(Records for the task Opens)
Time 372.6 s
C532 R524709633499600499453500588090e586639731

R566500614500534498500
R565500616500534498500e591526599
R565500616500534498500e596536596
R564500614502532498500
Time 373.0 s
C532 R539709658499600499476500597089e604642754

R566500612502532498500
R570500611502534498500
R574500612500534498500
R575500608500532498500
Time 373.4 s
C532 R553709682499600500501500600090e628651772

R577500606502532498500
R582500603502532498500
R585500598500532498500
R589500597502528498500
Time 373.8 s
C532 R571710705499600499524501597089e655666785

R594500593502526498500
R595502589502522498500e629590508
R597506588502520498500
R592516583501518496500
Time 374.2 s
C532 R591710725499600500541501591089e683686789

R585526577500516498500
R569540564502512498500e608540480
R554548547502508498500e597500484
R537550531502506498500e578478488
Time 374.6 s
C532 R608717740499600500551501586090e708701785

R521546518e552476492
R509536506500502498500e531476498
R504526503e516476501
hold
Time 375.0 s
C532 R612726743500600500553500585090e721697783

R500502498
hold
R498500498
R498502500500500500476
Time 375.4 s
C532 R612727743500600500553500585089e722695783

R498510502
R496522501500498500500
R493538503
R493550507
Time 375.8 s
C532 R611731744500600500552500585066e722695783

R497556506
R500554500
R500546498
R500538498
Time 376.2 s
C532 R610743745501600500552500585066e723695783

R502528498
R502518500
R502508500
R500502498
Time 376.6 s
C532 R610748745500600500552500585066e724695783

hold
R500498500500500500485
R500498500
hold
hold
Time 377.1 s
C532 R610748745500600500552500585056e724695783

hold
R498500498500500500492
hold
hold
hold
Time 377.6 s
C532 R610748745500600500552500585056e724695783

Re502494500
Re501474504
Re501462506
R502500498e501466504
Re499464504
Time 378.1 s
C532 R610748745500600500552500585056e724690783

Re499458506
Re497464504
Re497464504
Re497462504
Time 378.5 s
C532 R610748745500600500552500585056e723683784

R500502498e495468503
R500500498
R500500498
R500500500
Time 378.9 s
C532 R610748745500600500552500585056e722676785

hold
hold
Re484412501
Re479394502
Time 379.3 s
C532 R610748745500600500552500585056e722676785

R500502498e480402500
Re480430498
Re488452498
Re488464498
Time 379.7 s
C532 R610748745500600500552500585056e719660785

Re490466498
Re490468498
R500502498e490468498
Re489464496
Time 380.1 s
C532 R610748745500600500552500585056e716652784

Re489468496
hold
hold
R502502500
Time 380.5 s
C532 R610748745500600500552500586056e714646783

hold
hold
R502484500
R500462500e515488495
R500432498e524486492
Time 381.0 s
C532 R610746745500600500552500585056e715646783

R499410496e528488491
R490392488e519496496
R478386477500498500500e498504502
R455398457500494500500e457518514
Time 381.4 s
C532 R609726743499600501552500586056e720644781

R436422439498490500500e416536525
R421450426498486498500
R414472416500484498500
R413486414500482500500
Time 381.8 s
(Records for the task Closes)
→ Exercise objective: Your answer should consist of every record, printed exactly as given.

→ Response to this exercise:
Time 372.6 s
C532 R524709633499600499453500588090e586639731

R566500614500534498500
R565500616500534498500e591526599
R565500616500534498500e596536596
R564500614502532498500
Time 373.0 s
C532 R539709658499600499476500597089e604642754

R566500612502532498500
R570500611502534498500
R574500612500534498500
R575500608500532498500
Time 373.4 s
C532 R553709682499600500501500600090e628651772

R577500606502532498500
R582500603502532498500
R585500598500532498500
R589500597502528498500
Time 373.8 s
C532 R571710705499600499524501597089e655666785

R594500593502526498500
R595502589502522498500e629590508
R597506588502520498500
R592516583501518496500
Time 374.2 s
C532 R591710725499600500541501591089e683686789

R585526577500516498500
R569540564502512498500e608540480
R554548547502508498500e597500484
R537550531502506498500e578478488
Time 374.6 s
C532 R608717740499600500551501586090e708701785

R521546518e552476492
R509536506500502498500e531476498
R504526503e516476501
hold
Time 375.0 s
C532 R612726743500600500553500585090e721697783

R500502498
hold
R498500498
R498502500500500500476
Time 375.4 s
C532 R612727743500600500553500585089e722695783

R498510502
R496522501500498500500
R493538503
R493550507
Time 375.8 s
C532 R611731744500600500552500585066e722695783

R497556506
R500554500
R500546498
R500538498
Time 376.2 s
C532 R610743745501600500552500585066e723695783

R502528498
R502518500
R502508500
R500502498
Time 376.6 s
C532 R610748745500600500552500585066e724695783

hold
R500498500500500500485
R500498500
hold
hold
Time 377.1 s
C532 R610748745500600500552500585056e724695783

hold
R498500498500500500492
hold
hold
hold
Time 377.6 s
C532 R610748745500600500552500585056e724695783

Re502494500
Re501474504
Re501462506
R502500498e501466504
Re499464504
Time 378.1 s
C532 R610748745500600500552500585056e724690783

Re499458506
Re497464504
Re497464504
Re497462504
Time 378.5 s
C532 R610748745500600500552500585056e723683784

R500502498e495468503
R500500498
R500500498
R500500500
Time 378.9 s
C532 R610748745500600500552500585056e722676785

hold
hold
Re484412501
Re479394502
Time 379.3 s
C532 R610748745500600500552500585056e722676785

R500502498e480402500
Re480430498
Re488452498
Re488464498
Time 379.7 s
C532 R610748745500600500552500585056e719660785

Re490466498
Re490468498
R500502498e490468498
Re489464496
Time 380.1 s
C532 R610748745500600500552500585056e716652784

Re489468496
hold
hold
R502502500
Time 380.5 s
C532 R610748745500600500552500586056e714646783

hold
hold
R502484500
R500462500e515488495
R500432498e524486492
Time 381.0 s
C532 R610746745500600500552500585056e715646783

R499410496e528488491
R490392488e519496496
R478386477500498500500e498504502
R455398457500494500500e457518514
Time 381.4 s
C532 R609726743499600501552500586056e720644781

R436422439498490500500e416536525
R421450426498486498500
R414472416500484498500
R413486414500482500500
Time 381.8 s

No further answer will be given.